O dela, rapidamente, passou a viver menos tempo em seu anelar. Era removido para dormir, tomar banho e trabalhar na cozinha, além de outras situações que exigiam uma maior aplicação da destreza ou que certamente sujariam as mãos. nestes intervalos, ocupava qualquer canto de mesa, peitoril ou aparador; por vezes sendo esquecido por alguns minutos ou horas.

Depois de alguns meses, passaram a habitar as mãos esquerdas.

Do peso simbólico, com justeza, espera-se alguma simetria. Os momentos em que ela não o tinha em seu dedo foram ficando mais frequentes, e agora se seguiam de períodos em que o dávamos por perdido; para horas depois ser encontrado numa pia, criado-mudo ou vão de sofá. Incomodou-me, não pelo lapso momentâneo da mensagem não-verbal ou porque a prisão simbólica se rompia. Incomodou-me porque esperava que, a justa simetria, o objeto em seu dedo me representasse, que fosse minha presença na ausência.

Então, numa dessas ocasiões de perda, seguiu-se horas e dias sem vê-lo. Em minha mão seguia o memento; o dela, por mais de uma semana, não encontramos. Duas ou três vezes falamos e nos desentendemos:

— Porquê está reclamando? Você nem queria usar, no começo!

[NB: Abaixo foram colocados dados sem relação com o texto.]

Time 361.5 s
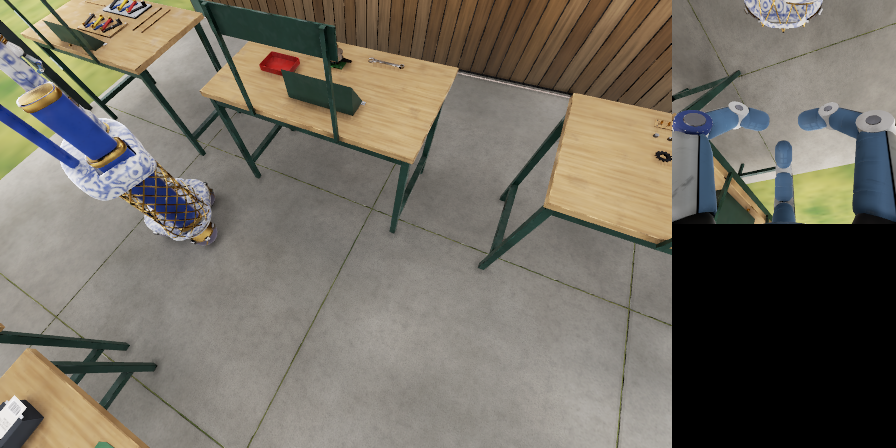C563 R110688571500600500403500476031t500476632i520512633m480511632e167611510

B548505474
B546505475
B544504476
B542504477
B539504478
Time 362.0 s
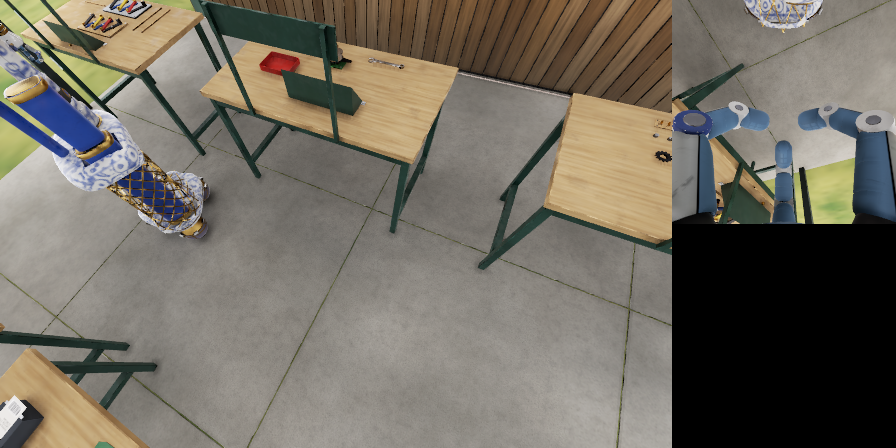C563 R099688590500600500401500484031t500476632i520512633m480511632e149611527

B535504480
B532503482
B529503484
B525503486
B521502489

— Você insistiu, e agora não tem mais valor?

Estávamos ambos certos. A vida, no entanto, solicitava nossa atenção, e esse incômodo pequeno perdia importância no cotidiano. Como de costume, eventualmente seria encontrado.

Certa manhã a cozinha abrigou um mau cheiro. Havia um pouco de lixo acumulado, o removi. O cheiro seguiu, apurou-se no dia seguinte, e demandou maior investigação. Numa prateleira alta e esquecida — distante de nossas interações diárias e, portanto, distante de nosso consciente — havia um saco plástico, o claro culpado. Eu certamente não o havia colocado lá, então imaginei que durante o preparo de alguma refeição ou limpeza, ela teria encontrado na prateleira o pouco espaço provisório de que precisava, na miúda cozinha, para tirar o lixo do caminho enquanto fazia alguma outra coisa; e depois o esqueceu. Acontecimento comum para uma pessoa distraída, e pouca chateação para se resolver.

Então, ao retirar o lixo do esconderijo, ouvi o clique metálico do objeto perdido lançando-se ao chão. Estava na prateleira esquecida da cozinha, abaixo do descarte esquecido.

Não suponho que tal arranjo tenha se constituído de propósito, intencionando uma semântica de agressão. Também não suponho que ambos esquecimentos aconteceram no mesmo dia — a semana e meia que passamos procurando teriam tornado muito mais dramático o cheiro. Mas há, sem dúvida, algo de relevante num movimento que se repete sem demandar consciência e, portanto, sem ativar a memória. Ao trabalhar na cozinha, retira-se o indesejado, o sujo, encontrando qualquer espaço ocioso para abrigá-lo provisoriamente.

O que há de simbólico pode ser lido como presságio. Repetiu-se duas vezes, em ensaio, o mesmo movimento: retirar o indesejado sem ao menos mantê-lo na memória. Da primeira vez, com o objeto que deveria estar assumindo meu lugar; da segunda vez, com algo que comigo guardava alguma relação metafórica em sua consideração. Da terceira vez não seria ensaio. Repetiria-se, propriamente, comigo.